# Ratio Test and Convergence

1. Mar 3, 2009

### wanchosen

I have been stuck on this question for a while and have not got much success from class mates...can somebody please help?

Using an appropriate convergence test, find the values of x $$\in$$ R for which the following series is convergent:

$$\sum$$n=1n $$\frac{1}{e^n * n^x}$$

So,

Un = $$\frac{1}{e^n * n^x}$$

and

U(n+1) = $$\frac{1}{e^(n+1) * (n+1)^x}$$

then

U(n+1)/Un = $$\frac{n^x}{e * (n+1)^x}$$

If the series is convergent:

$$\frac{n^x}{(n+1)^x}$$ < e

ln($$\frac{n^x}{(n+1)^x}$$) < 1

x * ln($$\frac{n}{n+1}$$) < 1

n/n+1 is always positive but less than one, so the Ln term is negative,

So

x > $$\frac{1}{ln(n/n+1)}$$

But the limit of this as n tends to infininty, is infinity, which doesnt make sense. Can I solve this for x, independent of n?

2. Mar 3, 2009

### csprof2000

Your trouble is in the last step. You divide both sides by the log without realizing that as n->+inf, it is equal to zero.

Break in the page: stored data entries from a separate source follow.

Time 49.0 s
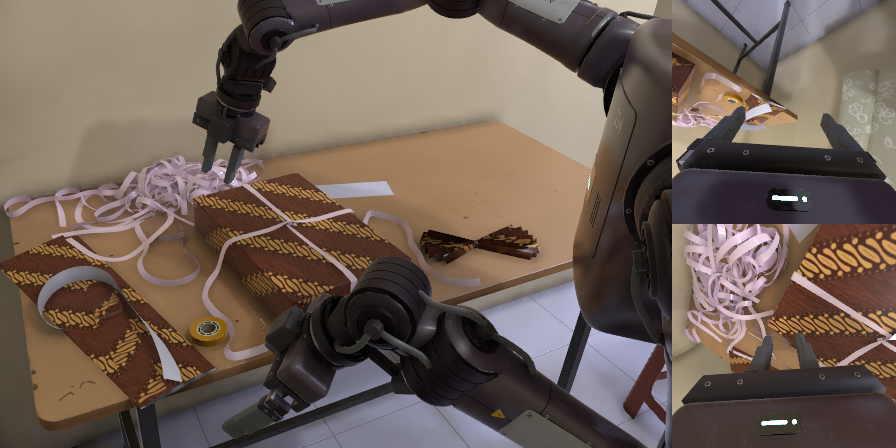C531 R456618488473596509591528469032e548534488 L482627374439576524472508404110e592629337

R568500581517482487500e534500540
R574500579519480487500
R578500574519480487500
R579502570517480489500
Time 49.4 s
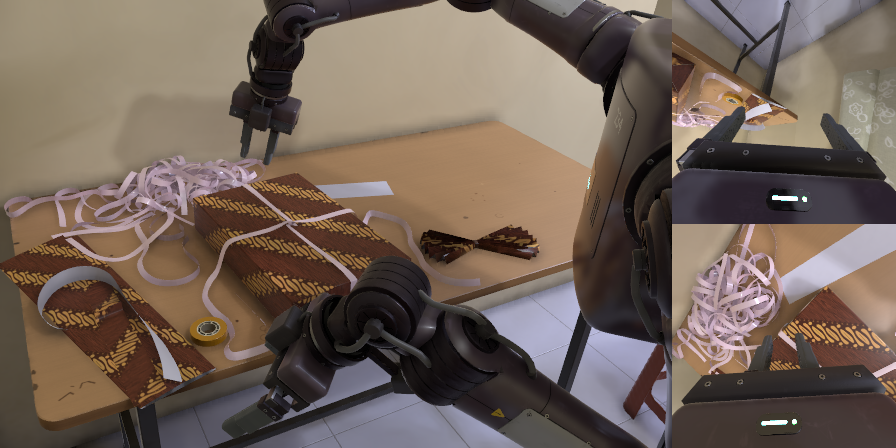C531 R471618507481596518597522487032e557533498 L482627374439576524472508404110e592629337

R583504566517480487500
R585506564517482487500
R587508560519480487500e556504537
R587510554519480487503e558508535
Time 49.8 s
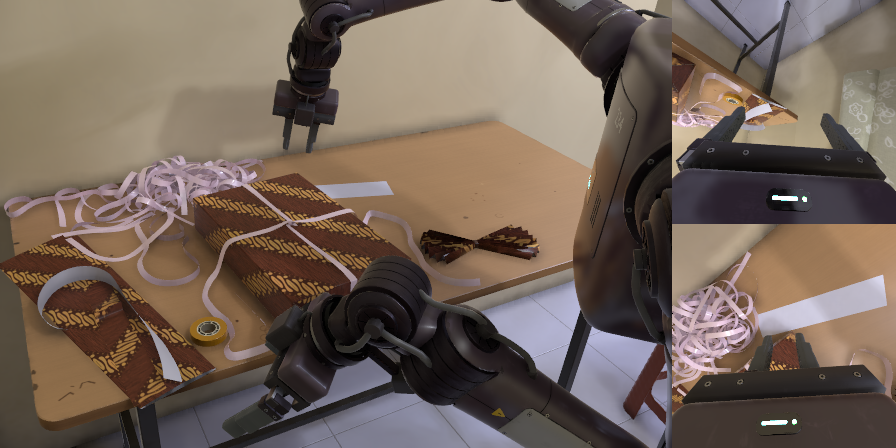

Clearly, and you did all the work mind you, this is true for any x at all.

Reason? |x ln(n/n+1)| < 1 for all x you can think of... since any real number times zero equals zero, and this is less than 1 in absolute value.

Good job! Careful about that algebra, though...

3. Mar 3, 2009

Thanks!!!